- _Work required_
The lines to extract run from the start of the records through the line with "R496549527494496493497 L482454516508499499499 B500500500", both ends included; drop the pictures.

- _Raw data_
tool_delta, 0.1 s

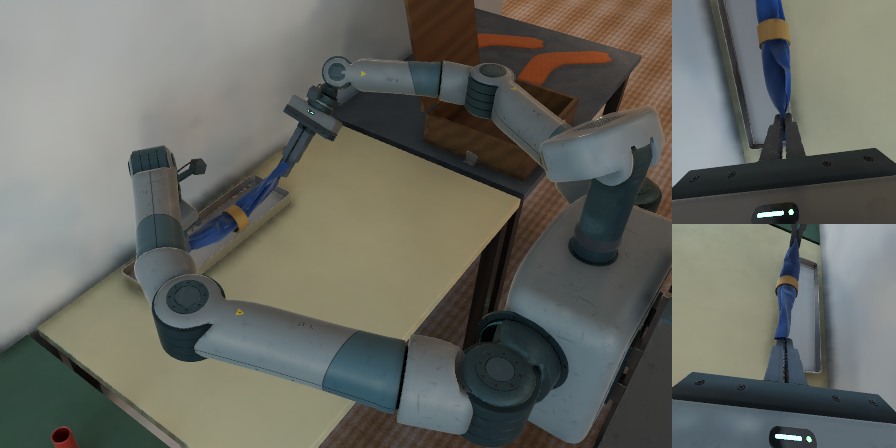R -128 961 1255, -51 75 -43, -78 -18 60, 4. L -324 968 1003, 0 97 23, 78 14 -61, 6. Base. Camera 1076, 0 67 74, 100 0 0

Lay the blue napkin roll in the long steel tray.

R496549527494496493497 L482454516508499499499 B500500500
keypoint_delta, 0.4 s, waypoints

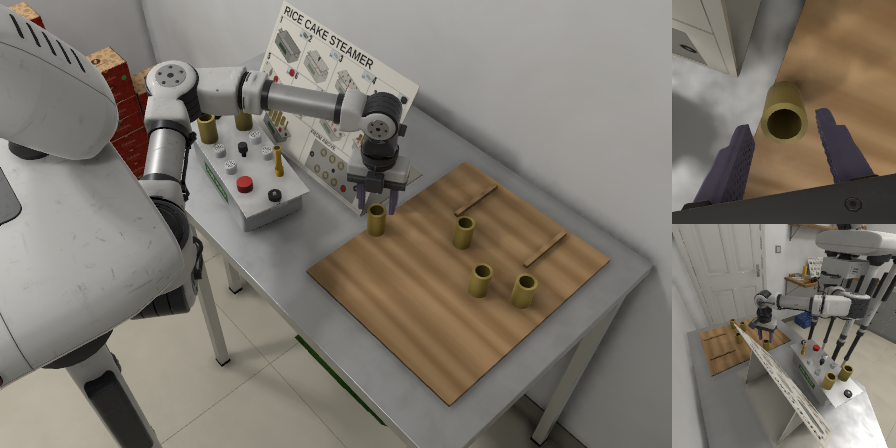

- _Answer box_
tool_delta, 0.1 s

R -128 961 1255, -51 75 -43, -78 -18 60, 4. L -324 968 1003, 0 97 23, 78 14 -61, 6. Base. Camera 1076, 0 67 74, 100 0 0

Lay the blue napkin roll in the long steel tray.

R496549527494496493497 L482454516508499499499 B500500500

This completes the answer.